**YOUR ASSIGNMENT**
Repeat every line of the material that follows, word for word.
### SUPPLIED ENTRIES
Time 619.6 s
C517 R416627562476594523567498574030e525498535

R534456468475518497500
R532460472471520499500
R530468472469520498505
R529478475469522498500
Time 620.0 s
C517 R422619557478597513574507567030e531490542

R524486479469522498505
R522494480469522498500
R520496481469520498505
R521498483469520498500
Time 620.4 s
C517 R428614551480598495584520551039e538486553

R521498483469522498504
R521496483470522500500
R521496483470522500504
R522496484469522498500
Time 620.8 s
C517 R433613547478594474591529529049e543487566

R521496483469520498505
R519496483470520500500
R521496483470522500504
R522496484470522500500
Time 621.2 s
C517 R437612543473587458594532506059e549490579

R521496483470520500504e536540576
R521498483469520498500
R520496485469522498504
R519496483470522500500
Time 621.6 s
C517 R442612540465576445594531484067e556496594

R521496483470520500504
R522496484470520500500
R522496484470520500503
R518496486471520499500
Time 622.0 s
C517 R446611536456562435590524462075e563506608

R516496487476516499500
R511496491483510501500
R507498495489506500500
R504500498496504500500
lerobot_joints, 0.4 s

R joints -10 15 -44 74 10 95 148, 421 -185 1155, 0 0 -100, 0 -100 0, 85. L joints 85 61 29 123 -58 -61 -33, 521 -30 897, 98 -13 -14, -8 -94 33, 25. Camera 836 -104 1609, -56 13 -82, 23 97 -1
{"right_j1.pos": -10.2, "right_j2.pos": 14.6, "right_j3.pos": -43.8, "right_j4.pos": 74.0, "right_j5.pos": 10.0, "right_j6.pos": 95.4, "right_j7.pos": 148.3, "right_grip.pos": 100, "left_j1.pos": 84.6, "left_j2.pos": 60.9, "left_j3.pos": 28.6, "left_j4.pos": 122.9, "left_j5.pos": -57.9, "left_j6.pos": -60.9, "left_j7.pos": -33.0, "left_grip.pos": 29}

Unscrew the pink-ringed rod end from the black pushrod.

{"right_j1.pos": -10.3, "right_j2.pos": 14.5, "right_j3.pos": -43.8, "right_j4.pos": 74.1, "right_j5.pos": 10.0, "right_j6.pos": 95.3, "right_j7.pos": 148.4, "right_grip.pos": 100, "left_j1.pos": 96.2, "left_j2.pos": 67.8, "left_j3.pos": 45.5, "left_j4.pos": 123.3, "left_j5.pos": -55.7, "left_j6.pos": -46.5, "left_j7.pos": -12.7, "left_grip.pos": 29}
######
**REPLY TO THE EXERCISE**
Time 619.6 s
C517 R416627562476594523567498574030e525498535

R534456468475518497500
R532460472471520499500
R530468472469520498505
R529478475469522498500
Time 620.0 s
C517 R422619557478597513574507567030e531490542

R524486479469522498505
R522494480469522498500
R520496481469520498505
R521498483469520498500
Time 620.4 s
C517 R428614551480598495584520551039e538486553

R521498483469522498504
R521496483470522500500
R521496483470522500504
R522496484469522498500
Time 620.8 s
C517 R433613547478594474591529529049e543487566

R521496483469520498505
R519496483470520500500
R521496483470522500504
R522496484470522500500
Time 621.2 s
C517 R437612543473587458594532506059e549490579

R521496483470520500504e536540576
R521498483469520498500
R520496485469522498504
R519496483470522500500
Time 621.6 s
C517 R442612540465576445594531484067e556496594

R521496483470520500504
R522496484470520500500
R522496484470520500503
R518496486471520499500
Time 622.0 s
C517 R446611536456562435590524462075e563506608

R516496487476516499500
R511496491483510501500
R507498495489506500500
R504500498496504500500
lerobot_joints, 0.4 s

R joints -10 15 -44 74 10 95 148, 421 -185 1155, 0 0 -100, 0 -100 0, 85. L joints 85 61 29 123 -58 -61 -33, 521 -30 897, 98 -13 -14, -8 -94 33, 25. Camera 836 -104 1609, -56 13 -82, 23 97 -1
{"right_j1.pos": -10.2, "right_j2.pos": 14.6, "right_j3.pos": -43.8, "right_j4.pos": 74.0, "right_j5.pos": 10.0, "right_j6.pos": 95.4, "right_j7.pos": 148.3, "right_grip.pos": 100, "left_j1.pos": 84.6, "left_j2.pos": 60.9, "left_j3.pos": 28.6, "left_j4.pos": 122.9, "left_j5.pos": -57.9, "left_j6.pos": -60.9, "left_j7.pos": -33.0, "left_grip.pos": 29}

Unscrew the pink-ringed rod end from the black pushrod.

{"right_j1.pos": -10.3, "right_j2.pos": 14.5, "right_j3.pos": -43.8, "right_j4.pos": 74.1, "right_j5.pos": 10.0, "right_j6.pos": 95.3, "right_j7.pos": 148.4, "right_grip.pos": 100, "left_j1.pos": 96.2, "left_j2.pos": 67.8, "left_j3.pos": 45.5, "left_j4.pos": 123.3, "left_j5.pos": -55.7, "left_j6.pos": -46.5, "left_j7.pos": -12.7, "left_grip.pos": 29}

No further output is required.